I was chided just the other day by a reader who scoffed at my credulity when it comes to global warming. If you look back over millions, not thousands of years, he insisted, you'll see times when the Earth warmed up, and times when the Earth cooled down. There's nothing we humans can do to control these climate changes, in this reader's view, and to add one's voice to the current dire predictions about global warming is no less reprehensible than your administration's shameless fear-mongering about global terror.

Well, I must say that I'm happy to have no less a brilliant mind that Stephen Hawking's on my side--along with the vast preponderance of scientific research and the mounting, by now surely irrefutable evidence that the current phenomenon of global warming has been brought about by human activity. I had not, honestly, gone so far in my thinking about other possible catastrophes as Hawking has done: nuclear war, yes. I have certainly entertained that possibility. It would be foolish, given the misplaced power of the dangerously deranged Kim Jong Il and the fanatical, hate-fueled Ahmadinejad, to ignore that possibility. But a "genetically engineered virus"? Mon Dieu! I must, however, concede the field of scientific prediction to Hawking's superior intelligence.

On which happy note...

7 comments:

Anonymous said...

Long stretches of red dirt relieved by the occasional boulder or crater.
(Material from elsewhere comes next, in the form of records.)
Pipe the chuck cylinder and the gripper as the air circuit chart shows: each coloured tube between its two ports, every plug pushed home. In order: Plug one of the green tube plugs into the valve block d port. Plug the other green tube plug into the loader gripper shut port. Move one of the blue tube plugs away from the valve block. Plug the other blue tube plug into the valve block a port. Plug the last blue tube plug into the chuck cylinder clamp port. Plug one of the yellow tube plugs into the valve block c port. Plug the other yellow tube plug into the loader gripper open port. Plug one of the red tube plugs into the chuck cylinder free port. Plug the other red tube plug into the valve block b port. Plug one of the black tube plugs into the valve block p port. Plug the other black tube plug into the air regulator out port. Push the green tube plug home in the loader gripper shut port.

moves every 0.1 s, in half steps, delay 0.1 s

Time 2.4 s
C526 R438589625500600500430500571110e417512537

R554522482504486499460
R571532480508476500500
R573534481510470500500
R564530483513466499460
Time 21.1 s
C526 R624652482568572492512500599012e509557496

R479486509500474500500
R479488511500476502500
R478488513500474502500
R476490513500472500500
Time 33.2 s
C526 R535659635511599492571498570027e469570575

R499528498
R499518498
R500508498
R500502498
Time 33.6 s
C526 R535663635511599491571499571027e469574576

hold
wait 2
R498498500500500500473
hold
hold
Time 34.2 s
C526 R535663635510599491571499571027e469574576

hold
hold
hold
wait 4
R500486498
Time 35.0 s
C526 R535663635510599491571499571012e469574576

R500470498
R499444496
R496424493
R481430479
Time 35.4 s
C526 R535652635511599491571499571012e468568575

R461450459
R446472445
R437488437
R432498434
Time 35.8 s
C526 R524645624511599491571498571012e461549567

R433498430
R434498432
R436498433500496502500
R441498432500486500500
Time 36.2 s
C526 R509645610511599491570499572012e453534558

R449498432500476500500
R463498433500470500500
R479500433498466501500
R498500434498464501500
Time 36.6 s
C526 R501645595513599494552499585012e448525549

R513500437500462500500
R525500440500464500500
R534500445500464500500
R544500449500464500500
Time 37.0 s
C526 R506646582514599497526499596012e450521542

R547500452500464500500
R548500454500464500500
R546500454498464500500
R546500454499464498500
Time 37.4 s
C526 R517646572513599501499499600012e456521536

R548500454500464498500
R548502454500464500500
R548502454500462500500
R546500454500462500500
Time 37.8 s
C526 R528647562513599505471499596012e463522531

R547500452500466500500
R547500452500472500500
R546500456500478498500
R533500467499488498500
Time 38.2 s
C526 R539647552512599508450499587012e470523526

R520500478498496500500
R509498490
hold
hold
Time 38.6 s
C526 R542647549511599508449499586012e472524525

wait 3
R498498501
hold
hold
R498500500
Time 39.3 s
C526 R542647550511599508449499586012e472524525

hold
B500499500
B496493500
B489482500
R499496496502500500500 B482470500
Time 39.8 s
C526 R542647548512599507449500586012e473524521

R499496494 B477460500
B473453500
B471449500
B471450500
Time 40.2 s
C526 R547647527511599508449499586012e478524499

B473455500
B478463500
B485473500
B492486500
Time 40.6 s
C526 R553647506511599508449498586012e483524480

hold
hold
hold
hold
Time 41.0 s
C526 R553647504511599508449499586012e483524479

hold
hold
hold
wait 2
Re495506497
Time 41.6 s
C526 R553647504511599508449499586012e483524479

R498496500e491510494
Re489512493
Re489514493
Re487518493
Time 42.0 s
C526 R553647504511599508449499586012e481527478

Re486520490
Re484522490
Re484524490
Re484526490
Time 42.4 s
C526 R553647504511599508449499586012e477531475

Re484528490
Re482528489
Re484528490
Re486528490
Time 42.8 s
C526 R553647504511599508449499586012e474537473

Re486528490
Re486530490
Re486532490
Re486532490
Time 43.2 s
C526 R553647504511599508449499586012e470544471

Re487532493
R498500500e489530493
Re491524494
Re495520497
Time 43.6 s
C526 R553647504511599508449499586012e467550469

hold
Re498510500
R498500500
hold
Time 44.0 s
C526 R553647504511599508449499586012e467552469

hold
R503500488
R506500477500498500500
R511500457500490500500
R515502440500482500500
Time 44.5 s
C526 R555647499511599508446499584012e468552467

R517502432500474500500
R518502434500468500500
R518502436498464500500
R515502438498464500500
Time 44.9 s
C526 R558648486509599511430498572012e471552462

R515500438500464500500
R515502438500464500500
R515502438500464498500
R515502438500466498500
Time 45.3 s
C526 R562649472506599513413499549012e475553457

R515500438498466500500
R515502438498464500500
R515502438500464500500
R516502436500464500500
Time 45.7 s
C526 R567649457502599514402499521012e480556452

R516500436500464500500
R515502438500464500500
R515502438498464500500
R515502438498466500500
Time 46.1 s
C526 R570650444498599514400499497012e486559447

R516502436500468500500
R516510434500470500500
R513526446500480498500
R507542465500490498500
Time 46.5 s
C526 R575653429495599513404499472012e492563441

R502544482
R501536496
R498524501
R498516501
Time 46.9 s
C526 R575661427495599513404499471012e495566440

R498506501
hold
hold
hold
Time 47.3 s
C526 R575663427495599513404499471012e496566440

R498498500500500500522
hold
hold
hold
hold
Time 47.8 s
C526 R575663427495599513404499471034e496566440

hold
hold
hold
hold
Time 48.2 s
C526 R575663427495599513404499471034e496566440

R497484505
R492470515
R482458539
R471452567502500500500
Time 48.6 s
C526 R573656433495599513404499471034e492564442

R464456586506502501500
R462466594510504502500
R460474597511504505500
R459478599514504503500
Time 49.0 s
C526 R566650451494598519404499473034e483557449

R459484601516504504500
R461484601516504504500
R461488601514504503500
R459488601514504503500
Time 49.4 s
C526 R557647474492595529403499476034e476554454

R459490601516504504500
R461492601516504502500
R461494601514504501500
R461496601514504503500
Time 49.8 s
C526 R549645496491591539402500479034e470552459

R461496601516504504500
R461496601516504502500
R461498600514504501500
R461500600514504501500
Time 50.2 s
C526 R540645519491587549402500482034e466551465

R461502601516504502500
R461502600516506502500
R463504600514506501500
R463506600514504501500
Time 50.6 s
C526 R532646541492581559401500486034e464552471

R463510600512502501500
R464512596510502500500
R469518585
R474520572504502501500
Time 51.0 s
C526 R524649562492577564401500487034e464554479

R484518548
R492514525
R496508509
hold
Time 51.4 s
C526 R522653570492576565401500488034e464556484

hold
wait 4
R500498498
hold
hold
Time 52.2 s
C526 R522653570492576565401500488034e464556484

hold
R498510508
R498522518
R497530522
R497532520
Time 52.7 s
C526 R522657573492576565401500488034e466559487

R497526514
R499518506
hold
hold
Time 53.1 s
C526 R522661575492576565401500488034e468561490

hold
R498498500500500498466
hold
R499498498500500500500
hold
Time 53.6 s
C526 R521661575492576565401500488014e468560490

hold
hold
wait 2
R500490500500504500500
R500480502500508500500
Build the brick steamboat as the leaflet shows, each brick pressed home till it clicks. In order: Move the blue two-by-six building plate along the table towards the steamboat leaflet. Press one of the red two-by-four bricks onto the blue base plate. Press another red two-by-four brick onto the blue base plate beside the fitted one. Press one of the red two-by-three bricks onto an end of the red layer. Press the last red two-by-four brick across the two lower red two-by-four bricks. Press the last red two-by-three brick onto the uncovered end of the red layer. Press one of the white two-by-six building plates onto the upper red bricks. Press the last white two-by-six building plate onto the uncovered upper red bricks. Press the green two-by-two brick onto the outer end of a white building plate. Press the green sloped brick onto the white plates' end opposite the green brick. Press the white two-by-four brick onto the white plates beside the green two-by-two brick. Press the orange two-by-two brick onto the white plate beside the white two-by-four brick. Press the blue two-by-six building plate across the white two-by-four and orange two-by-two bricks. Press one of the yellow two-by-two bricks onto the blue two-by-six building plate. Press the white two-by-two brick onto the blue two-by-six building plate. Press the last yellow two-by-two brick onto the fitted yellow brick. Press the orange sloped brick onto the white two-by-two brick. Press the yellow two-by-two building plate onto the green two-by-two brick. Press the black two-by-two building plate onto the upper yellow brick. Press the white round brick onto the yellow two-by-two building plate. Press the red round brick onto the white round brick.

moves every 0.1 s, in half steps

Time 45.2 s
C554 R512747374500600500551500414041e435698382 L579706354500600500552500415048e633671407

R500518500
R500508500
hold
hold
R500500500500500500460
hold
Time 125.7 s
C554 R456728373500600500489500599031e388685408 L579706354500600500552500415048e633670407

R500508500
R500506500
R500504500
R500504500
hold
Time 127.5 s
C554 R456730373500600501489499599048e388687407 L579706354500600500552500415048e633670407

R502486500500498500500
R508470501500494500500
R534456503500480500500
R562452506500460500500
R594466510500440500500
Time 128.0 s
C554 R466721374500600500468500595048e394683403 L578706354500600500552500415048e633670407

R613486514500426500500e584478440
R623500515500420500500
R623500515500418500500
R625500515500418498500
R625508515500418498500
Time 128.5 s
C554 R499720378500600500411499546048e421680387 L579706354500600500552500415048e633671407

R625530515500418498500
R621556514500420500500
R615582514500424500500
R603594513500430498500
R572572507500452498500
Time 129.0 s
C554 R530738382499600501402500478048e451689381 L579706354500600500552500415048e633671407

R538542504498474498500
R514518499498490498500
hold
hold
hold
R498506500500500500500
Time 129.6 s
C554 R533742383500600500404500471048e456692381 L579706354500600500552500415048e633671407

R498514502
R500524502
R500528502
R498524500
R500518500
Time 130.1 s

Sounds like parts of Texas.

Anonymous said...

"So your idea of an outpost on the Moon as a way station to Mars might turn out to be not such a bad one after all"
Which means, the technical people and the rich would go. Gee, what kind of continuation of the species would they spawn? Centuries of history would have to occur all over again, for any humanists to reappear. Glad I'll be dead.

Did any of you see the 60 minutes thing on Canadian saturation oil? More than Saudi Arabia!! trillions of barrels. Congress is just now getting hip to it.
Last part of the segment, it will encourage US to keep using oil.

Peter Clothier said...

Good point, Dennis! In fact, I had started out this morning with that idea "Who goes...?" (the rich and the tecchies?) but it got lost somwehere along the way.

Anonymous said...

There is nothing scary about it unless one is also scared of natural change, like getting older

Gringo, the only thing I find scarier than getting older is not getting older.

Peter Clothier said...

Dave, thanks for a very useful contribution here. You manage to get some perspective on the issue without being contentious or polemical. It's the kind of diablog I most appreciate. Best, PaL

Anonymous said...

Whew!!! That was long Gringo:). Now, while that may be true, may, it won't matter a whit if Bush decides to start up his bombing of other countries to shove so called 'democracy' down their throats! We won't have to worry about Global Warming, or a new Ice Age, there will be a lovely chain reaction, one that will warm up the planet alright... for a lot of years to come. So, why build the bubbles elsewhere? Build them here, we're gonna need them before it's over...

Anonymous said...

Gringo... just wondering:

If sea raises some kilometers, that means more water, less land to live and grow things on?? Where are u going to put the humans?? (We already have overpopulation)

If CO2 is so good for earth... doesn't it means less oxygen?? What are we going to breath?? What about all the illnesses such asthma, or cancer due to excesive CO2??

What about the ozone whole?? More pollution will make this problem worst... I don't think dinosaurs had to worry about that...

Don't u think that there were this huge dinosaurs surviving in the planet... but not humans at all untill weather and air pollution changes happened... so this new environment was posibble for the human live??